First, a name must be specified for addressing the embeddings in subsequent commands. Next, the name of the main embeddings file must be specified. Optionally, the name of the embeddings path can be customized. Following, the user is prompted with respect to the embeddings dimensionality, whether the embeddings are binary or textual. In the binary case, conversion from word2vec- and BERT-compliant formats can be performed (Note: BERT conversion requires at least 16GB of RAM). Embeddings can also be chunked to avoid memory errors, with the number of chunks being parametrizable.

Custom cognitive data source import

Custom cognitive sources can be imported in a semi-automatic manner, in that the associated file must be placed manually in the corresponding path (shown by the assistant).

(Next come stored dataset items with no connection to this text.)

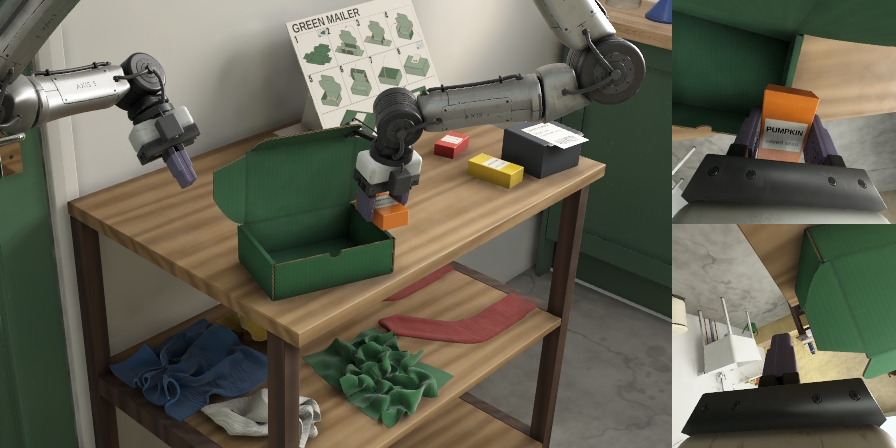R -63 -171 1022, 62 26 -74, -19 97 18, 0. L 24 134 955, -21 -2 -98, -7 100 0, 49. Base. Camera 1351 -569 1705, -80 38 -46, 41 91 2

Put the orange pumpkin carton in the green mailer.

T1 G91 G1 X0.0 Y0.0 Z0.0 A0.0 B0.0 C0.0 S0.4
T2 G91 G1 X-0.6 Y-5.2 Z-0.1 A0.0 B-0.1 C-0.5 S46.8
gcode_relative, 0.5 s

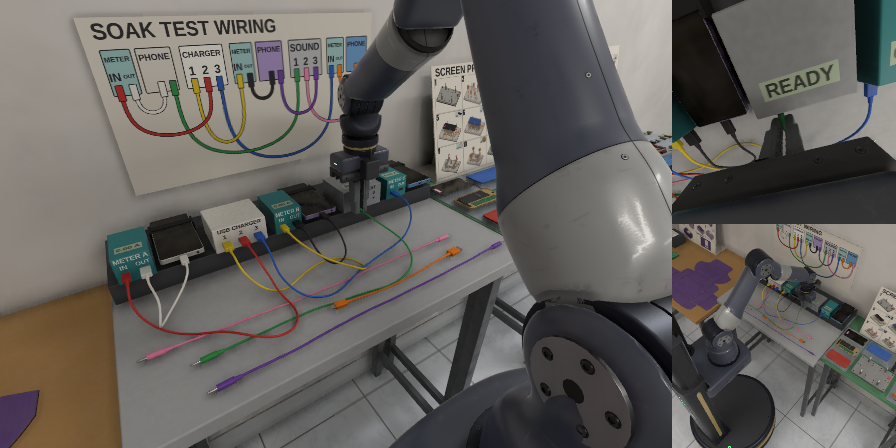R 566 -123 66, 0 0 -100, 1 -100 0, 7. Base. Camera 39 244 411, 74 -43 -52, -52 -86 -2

Call: import cognitive-sources source=<name of the source>

Custom cognitive sources MUST conform to the CogniVal format (space-separated, columns word, feature or dimension columns (named e[i], see below)) and be put manually in the corresponding directory (.cognival/<cognitive_sources/<modality>/) after running this assistant. The specified name must match the corresponding text file! Multi-hypothesis (multi-file) sources must currently be added manually.

The assistant prompts the user to specify the cognitive source modality (either EEG, Eye-Tracking or fMRI). It will the then specify in which path to place the file and how to name it. Subsequently, the dimensionality of the source has to be specified, if it is not subdivided into features (Note: Multi-dimensional multi-feature sources are not supported). If the source has multiple features, the column names must be given, separated by comma.

Input data format

The input format for the embeddings is raw text, for example:

island 1.4738 0.097269 -0.87687 0.95299 -0.17249 0.10427 -1.1632 ...

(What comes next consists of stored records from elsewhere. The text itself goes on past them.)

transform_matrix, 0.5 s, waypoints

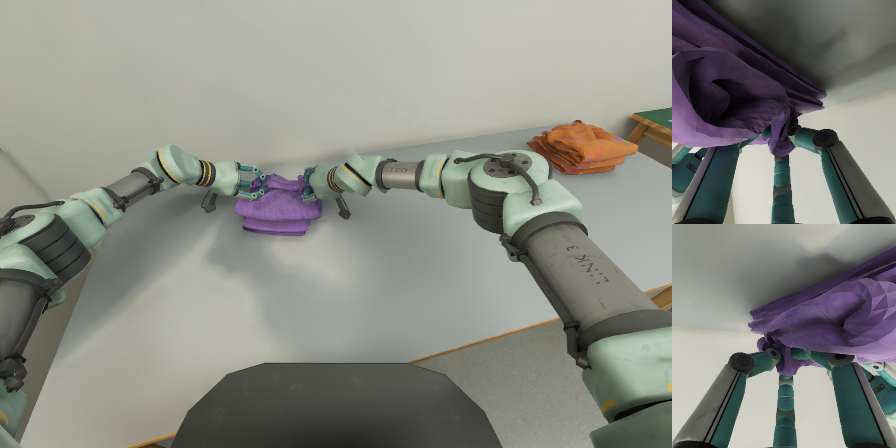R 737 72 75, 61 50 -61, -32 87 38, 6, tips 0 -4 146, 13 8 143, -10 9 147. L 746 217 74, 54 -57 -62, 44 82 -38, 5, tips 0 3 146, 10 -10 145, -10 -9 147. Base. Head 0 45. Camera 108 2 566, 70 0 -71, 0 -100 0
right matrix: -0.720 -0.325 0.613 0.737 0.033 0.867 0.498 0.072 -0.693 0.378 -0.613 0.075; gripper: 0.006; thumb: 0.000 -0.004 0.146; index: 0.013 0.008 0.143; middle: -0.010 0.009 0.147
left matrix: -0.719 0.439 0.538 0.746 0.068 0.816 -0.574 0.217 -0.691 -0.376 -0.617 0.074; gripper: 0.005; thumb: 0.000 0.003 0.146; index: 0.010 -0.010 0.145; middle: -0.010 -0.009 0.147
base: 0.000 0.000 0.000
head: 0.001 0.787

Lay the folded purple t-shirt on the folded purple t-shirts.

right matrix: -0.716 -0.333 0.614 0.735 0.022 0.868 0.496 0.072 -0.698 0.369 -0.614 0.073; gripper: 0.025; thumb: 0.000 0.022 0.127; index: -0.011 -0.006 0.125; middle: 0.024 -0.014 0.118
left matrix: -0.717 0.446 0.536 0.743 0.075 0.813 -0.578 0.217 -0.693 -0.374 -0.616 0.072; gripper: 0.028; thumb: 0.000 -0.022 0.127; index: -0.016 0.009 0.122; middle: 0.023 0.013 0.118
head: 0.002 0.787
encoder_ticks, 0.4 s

Embeddings in binary formats must be converted. Supported formats are word2vec- and BERT-compliant.

The input format for the cognitive data source is also raw text, and all feature values are scale between 0 and 1.

EEG example:

word e1 e2 e3 e4 e5 ...
his 0.5394774791900334 0.4356708610374691 0.523294558226597 0.5059544824545096 0.466957449316214 ...

fMRI example:

word v0 v1 v2 v3 ...
beginning 0.3585450775710978 0.43270347838578155 0.7947947579149615 ...

Eye-tracking example:

word WORD_FIXATION_COUNT WORD_GAZE_DURATION WORD_FIRST_FIXATION_DURATION ...
the 0.1168531943034873 0.11272377054039184 0.25456297601240524 ...

All cognitive data sources are freely available for you to download and preprocess.

The fully preprocessed vectors as described in the publication can however be downloaded from the tool, as well as here.

Reference results

The following table contains reference results for the modality EEG for some of the default embeddings that are readily available for import in CogniVal. We recommend including default embeddings in your experiments and validating the results using this table.

N400 Natural Zuco
glove-50 0.07 0.014 0.009
glove-100 0.13 0.023 0.011
glove-200 0.071 0.017 0.013
glove-300 0.066 0.019 0.014
word2vec 0.046 0.017 0.013
fasttext-crawl-subword 0.04 0.013 0.01
fasttext-wikinews-subword 0.036 0.012 0.01

Testing and Development

In order to run the tests, you need to download the test_data and extract the archive into the tests directory. Note that testing coverage is fairly minimal at present time.